For our purposes, what this means is that a human is again a human, not animal plus x. Contrary to Darwinian fundamentalism, man is not the sum of his accidental and contingent adaptations; or, if he were, we could never know it, because our mental life would be just a contingent adaptation.

It occurs to me just now that one very big distinction which pretty much must exist between human and animals is the placebo effect. I don't see how it's possible that an animal could be subject to it, for the very simple reason that they don't know why we do what we do, nor do they know how something might be helpful or harmful. Either it is obviously helpful or it isn't, and that's pretty much that.

8/01/2015 06:24:00 AM  
Blogger Rick said...

Yes, an animal cannot be innocent because it cannot be guilty (which is to say, cannot sin.

Question for today: could Jesus have sinned? By that I mean, did he have the capability; human freedom?
I think He must have. Or, better, the capacity to not sin which implies the other.

I think this is the error the default lib makes. That there is a difference between capability and right. They conflate them (since capability is obviously self-evident).

Perhaps this is why The Kimmel weeps. Because he was promised a law that would eliminate capability.

8/01/2015 06:40:00 AM  
Blogger julie said...

I think He must have had the capability, otherwise that whole scene where He fasted in the desert and was tempted by the devil was just pretend.

8/01/2015 06:53:00 AM  
Blogger Gagdad Bob said...

Julie:

I remember reading a similar idea -- that an animal can never say to itself, "it looks like x, but in reality it is y." In other words, they cannot distinguish between appearance and reality. Which is why our dogs are fooled no matter how many times we tell them it's only the pool guy.

8/01/2015 07:21:00 AM  
Blogger Gagdad Bob said...

And Jesus, since he was All Man, had to be capable of sinning.
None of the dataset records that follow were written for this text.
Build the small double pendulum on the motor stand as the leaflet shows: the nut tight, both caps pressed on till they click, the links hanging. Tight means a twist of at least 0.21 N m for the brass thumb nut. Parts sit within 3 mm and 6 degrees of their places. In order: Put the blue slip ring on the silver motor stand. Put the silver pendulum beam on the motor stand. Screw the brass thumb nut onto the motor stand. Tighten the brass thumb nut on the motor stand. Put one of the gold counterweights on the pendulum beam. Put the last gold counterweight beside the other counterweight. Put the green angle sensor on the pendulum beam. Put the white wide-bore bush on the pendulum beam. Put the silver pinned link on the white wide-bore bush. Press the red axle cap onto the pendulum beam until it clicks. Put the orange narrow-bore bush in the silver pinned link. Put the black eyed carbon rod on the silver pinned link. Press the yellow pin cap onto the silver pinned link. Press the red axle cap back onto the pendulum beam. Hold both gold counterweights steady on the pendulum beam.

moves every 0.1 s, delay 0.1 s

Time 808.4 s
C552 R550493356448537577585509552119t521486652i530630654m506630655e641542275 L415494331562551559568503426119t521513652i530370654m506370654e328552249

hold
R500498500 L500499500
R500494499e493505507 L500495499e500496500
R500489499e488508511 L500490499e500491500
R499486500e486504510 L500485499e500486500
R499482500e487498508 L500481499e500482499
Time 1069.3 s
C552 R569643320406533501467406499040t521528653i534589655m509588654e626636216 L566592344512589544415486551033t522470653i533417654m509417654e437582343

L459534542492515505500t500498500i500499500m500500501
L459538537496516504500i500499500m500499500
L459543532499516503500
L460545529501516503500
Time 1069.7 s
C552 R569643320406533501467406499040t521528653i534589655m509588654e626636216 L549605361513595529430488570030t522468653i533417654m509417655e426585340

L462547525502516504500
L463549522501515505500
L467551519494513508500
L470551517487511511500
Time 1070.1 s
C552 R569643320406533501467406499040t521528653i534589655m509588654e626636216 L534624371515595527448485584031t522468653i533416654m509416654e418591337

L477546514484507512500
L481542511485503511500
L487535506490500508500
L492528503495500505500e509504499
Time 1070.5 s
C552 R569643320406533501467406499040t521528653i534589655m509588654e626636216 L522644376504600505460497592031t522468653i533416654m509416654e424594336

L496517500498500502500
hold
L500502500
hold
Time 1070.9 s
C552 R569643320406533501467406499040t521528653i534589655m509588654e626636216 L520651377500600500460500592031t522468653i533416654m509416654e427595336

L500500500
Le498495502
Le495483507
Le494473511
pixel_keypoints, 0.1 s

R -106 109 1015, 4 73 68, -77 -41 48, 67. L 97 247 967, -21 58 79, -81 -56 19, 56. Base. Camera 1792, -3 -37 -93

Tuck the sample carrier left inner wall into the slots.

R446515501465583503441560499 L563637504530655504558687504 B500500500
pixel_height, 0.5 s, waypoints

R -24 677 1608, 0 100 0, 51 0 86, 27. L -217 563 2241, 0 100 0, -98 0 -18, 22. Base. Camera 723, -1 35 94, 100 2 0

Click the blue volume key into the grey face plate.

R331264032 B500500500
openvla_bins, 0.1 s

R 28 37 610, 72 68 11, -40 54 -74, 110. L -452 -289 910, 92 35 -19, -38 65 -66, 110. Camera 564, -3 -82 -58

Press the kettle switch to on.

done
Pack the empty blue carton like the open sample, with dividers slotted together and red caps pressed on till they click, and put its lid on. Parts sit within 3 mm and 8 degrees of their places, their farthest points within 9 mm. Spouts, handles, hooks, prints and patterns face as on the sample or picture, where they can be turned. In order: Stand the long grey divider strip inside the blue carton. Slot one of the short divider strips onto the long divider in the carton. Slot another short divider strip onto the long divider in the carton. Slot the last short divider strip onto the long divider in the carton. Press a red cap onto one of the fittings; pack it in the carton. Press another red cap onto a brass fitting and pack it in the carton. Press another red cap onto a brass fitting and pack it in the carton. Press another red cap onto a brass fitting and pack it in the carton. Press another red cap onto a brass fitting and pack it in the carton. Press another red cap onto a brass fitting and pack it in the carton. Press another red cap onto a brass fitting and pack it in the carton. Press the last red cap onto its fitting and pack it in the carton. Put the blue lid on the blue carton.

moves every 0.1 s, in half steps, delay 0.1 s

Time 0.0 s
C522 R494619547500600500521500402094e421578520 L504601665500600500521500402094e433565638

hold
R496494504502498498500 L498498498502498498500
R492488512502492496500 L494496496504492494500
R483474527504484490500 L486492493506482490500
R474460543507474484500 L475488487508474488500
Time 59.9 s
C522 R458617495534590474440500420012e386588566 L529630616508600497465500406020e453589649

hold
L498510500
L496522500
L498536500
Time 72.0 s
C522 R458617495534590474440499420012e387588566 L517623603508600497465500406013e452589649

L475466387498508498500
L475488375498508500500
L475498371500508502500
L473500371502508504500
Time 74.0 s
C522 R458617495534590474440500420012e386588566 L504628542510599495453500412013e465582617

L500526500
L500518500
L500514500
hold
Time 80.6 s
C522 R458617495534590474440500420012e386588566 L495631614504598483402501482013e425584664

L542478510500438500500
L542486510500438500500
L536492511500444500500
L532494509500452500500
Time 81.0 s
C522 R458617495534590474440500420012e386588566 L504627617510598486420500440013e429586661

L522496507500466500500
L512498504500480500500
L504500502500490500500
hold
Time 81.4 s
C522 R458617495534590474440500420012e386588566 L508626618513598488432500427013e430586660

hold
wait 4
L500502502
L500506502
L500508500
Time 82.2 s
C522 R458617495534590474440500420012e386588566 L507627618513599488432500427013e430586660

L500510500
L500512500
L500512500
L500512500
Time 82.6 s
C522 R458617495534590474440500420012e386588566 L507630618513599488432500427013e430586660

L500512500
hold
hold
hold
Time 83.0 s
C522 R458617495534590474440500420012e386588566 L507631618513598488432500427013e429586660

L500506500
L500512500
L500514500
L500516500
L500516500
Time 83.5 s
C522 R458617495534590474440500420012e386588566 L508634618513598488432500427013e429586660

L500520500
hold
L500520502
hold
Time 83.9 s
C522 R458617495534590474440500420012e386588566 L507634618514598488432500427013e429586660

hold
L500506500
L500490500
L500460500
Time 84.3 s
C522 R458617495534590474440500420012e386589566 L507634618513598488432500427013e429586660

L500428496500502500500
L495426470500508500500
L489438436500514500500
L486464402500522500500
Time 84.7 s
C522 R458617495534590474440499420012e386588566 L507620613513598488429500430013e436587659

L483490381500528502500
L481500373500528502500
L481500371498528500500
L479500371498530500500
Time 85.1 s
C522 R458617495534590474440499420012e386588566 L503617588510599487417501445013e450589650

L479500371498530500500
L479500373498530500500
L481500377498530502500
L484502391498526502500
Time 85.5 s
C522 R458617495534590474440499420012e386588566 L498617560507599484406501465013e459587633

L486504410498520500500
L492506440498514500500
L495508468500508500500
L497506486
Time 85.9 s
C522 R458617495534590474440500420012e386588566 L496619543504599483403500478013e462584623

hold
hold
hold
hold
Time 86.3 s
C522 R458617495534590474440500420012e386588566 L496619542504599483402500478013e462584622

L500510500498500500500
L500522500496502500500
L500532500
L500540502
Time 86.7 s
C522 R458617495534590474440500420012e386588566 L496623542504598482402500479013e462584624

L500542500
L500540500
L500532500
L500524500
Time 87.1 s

Plus, if he weren't, then his sinlessness would have no merit.

8/01/2015 07:22:00 AM  
Blogger Rick said...

And our situation would be hopeless.

8/01/2015 07:30:00 AM  
Blogger Gagdad Bob said...

To paraphrase Davila, the leftist's only hope is that God isn't just.

8/01/2015 08:24:00 AM  
Blogger Jules said...

Re sex , i found it refreshing the way the sex indoctrinated youth of the UK etc still flocked to read the " twilight" vampire series, which teenagerery as it is, still talks about love, virginity and other heretical ideas.

Kahil Gibran:
"Some of your youth seek pleasure as if it were all and are judged and rebuked.
I would not judge nor rebuke them, i would have them seek.
For they shall pleasure but not her alone.
Seven are her sisters, and the least of them is more beautiful than pleasure. "


8/01/2015 09:03:00 AM  
Blogger John said...

http://thebark.com/content/dogs-and-placebo-effect

8/01/2015 10:47:00 AM  
Blogger Rick said...

That is an odd article. The writer seems to ascribe more human characteristics to the dogs than the people in it.
To be honest, I do this too, but I know I'm doing it.

And:

"Yet I know the moment it happens—Ariel’s eyes dilate like deployed air bags, and she turns and tenderly cleans my face until the hurt is withdrawn."

That doesn't sound like placebo to me.

8/01/2015 12:24:00 PM  
Blogger julie said...

I'll second that. Getting comfort and possibly some pain relief from contact with a loved companion is not at all the same as drinking some water you've been told has healing properties, then experiencing actual recovery even though it really was just ordinary water.

If you give a dog a pill and its health improves, there's a pretty good chance that the pill was actually effective. For all the dog knows, it was just a really unpleasant snack; there's no earthly reason for it to think the pill would ease its pain or help it fight an infection.

8/01/2015 12:29:00 PM  
Anonymous The dog in that story said...

I can tell a dog didn't write that story. Dogs are, if anything, precise about pain. We don't worry about it ahead of time, don't make more of it than what it is, and glad when it's over. Nothing to it!